Peter Kosminsky – whose latest work, The State, recently aired on Channel 4 – mounted a powerful defence of political drama at a riveting RTS event at the end of August.
The writer-director argued that TV drama, when he entered the industry as a BBC trainee in 1980, “held a mirror up to society.
“I’ve just carried on doing what was prevalent when I started. It’s just everything else that has shifted. It’s like the tide has withdrawn and left me on this little island.”
Kosminsky, who was interviewed by Channel 4 News reporter Fatima Manji, argued that “television is an incredibly powerful medium”. But, he added, “most of the time we use it for escapist tosh.
“I believe that it should be used to ask awkward questions of society.”
The State follows a group of British jihadis who travel to Syria to join Islamic State, but quickly lose their ardour for an organisation that Kosminsky described as a “blood-drenched death cult”.
The idea came from Kosminsky’s interest in “the radicalisation of quite unlikely people”. He continued: “[There were] stories of schoolgirls being radicalised in their bedrooms on their laptops without their parents’ knowledge, but no information at all of what happened once they got to Syria.”
Photos by Phil Lewis
Kosminsky explained that he had a “twin objective” for the four-part Channel 4 drama, which aired over four consecutive nights in late August. “[It is] tempting when these atrocities occur, either in the Middle East or on the streets of some of our cities, [to think] that they [terrorists] are clearly mad,” he said. “Unfortunately, it isn’t true in the main.

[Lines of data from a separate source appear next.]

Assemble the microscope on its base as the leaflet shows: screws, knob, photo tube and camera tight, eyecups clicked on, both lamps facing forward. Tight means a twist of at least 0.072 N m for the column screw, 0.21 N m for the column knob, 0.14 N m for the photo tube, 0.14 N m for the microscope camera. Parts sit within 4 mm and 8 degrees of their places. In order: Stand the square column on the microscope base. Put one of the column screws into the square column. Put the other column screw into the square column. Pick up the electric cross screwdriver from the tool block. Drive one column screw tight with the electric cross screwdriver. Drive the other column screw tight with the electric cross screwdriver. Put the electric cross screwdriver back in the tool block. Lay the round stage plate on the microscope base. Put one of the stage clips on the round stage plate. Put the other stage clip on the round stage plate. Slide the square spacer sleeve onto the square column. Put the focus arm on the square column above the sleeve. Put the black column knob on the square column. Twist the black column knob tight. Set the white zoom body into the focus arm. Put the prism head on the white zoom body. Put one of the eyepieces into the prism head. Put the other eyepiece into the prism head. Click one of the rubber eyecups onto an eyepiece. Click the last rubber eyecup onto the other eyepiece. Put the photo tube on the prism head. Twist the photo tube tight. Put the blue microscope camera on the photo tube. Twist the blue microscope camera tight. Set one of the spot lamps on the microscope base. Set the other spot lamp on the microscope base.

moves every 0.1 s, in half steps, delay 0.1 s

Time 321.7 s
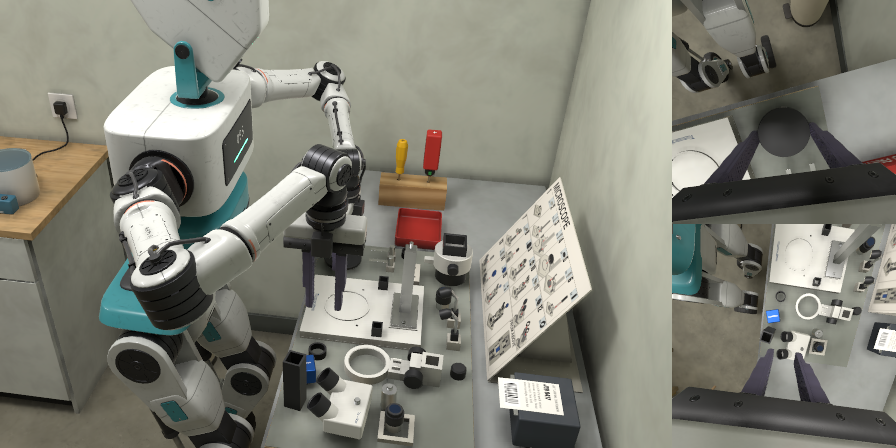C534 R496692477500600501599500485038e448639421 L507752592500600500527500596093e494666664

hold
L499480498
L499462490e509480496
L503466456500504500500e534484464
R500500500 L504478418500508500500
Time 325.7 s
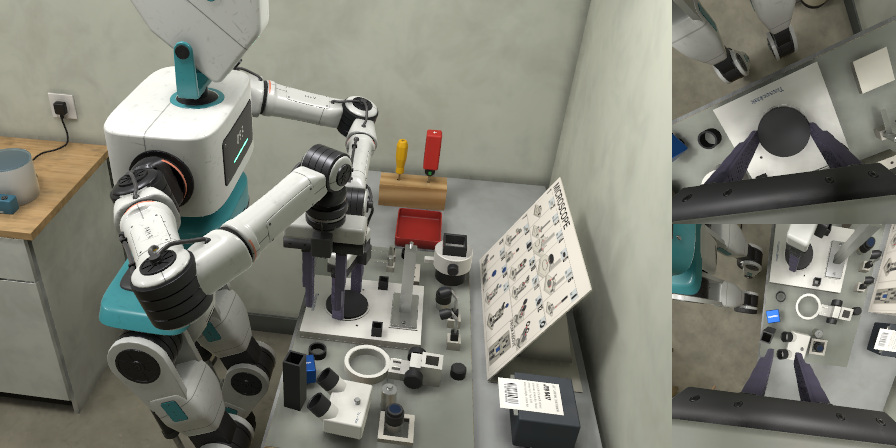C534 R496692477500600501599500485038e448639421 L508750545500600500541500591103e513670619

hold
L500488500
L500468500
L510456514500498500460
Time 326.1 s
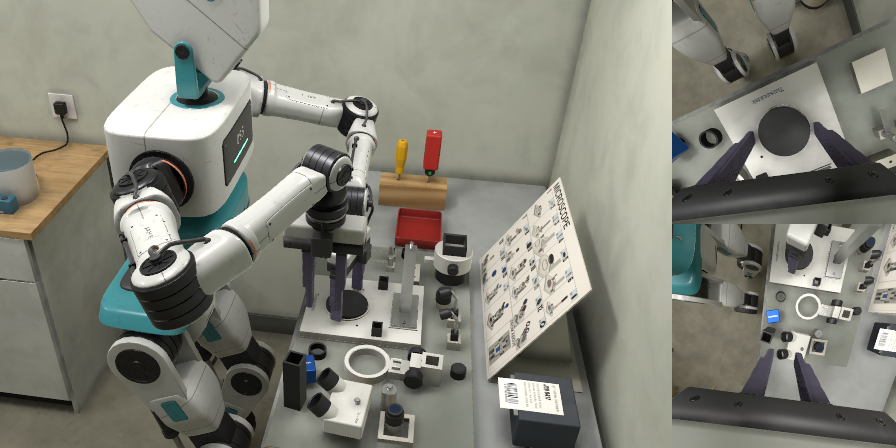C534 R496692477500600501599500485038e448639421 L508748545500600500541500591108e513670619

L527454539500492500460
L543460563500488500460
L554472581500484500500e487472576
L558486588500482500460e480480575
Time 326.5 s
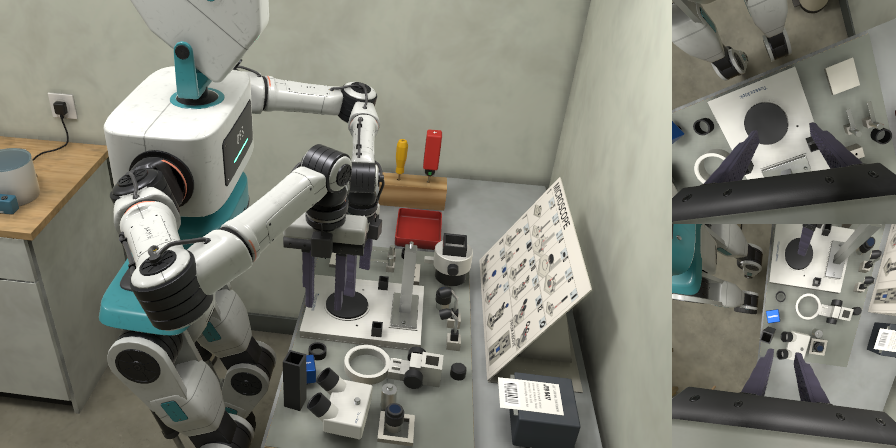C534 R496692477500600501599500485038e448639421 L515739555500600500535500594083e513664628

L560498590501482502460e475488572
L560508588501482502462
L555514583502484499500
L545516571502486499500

“It doesn’t help us to understand what is a very challenging and difficult phenomenon facing our society at the moment. The first thing, and I knew this wasn’t going to be popular, was to try to disabuse [viewers] of this simplistic interpretation that the only reason people do this is because they are insane.”
Second, Kosminsky said that he wanted to write a “cautionary tale” about how quickly the newly radicalised are disabused of their “idealised vision” of an Islamic caliphate when they are confronted with the reality of life in Syria.
Kosminsky explained that The State was the third part of a trilogy (all broadcast on Channel 4) that begun with 2005’s The Government Inspector about the suicide of biological weapons expert Dr David Kelly and the falsifying of evidence to justify war in Iraq, and continued with Britz two years later.
The latter, through the starkly contrasting stories of a brother (an MI5 officer) and a sister (who is recruited as a suicide bomber), examined the experiences of second-generation Muslims in Britain.
“I don’t have any plans to return to this subject again but, who knows?” he said.
The Government Inspector and Britz doubled Kosminsky’s tally of RTS Awards; he had already been honoured for 1990 ITV drama Shoot to Kill and the BBC’s Warriors in 1999. He was made an RTS Fellow in 2006.
The State features composite characters based on Kosminsky’s trademark meticulous research. “I wanted to take four people who were typical of the research and plunge them into this [Islamic State] experience,” he explained.
The drama does not shield viewers from the brutality of Islamic State, but Kosminsky maintained that the reality was far worse. “The stuff I saw you couldn’t get on television,” he said. “If we depicted it as it really was, it would be unwatchable; not only because it would breach broadcasting guidelines, but it would just be relentlessly bloody. There were decapitations and amputations happening in Raqqa Square every day.”
He had tried to find a balance between “making it unwatchable” and offering a “ridiculously anodyne treatment that didn’t acknowledge the fact that we’re dealing with an incredibly bloody organisation”.
Kosminsky said that The State was “the hardest thing I have ever attempted” in a television career spanning four decades.
“If you watch those [Islamic State] videos and also read some of the testimony,” he continued, “the images that were conjured in my head will never leave me.”
The RTS early evening event, “Peter Kosminsky in conversation with Fatima Manji”, was held at Channel 4 in central London on 30 August and produced by Sally Doganis.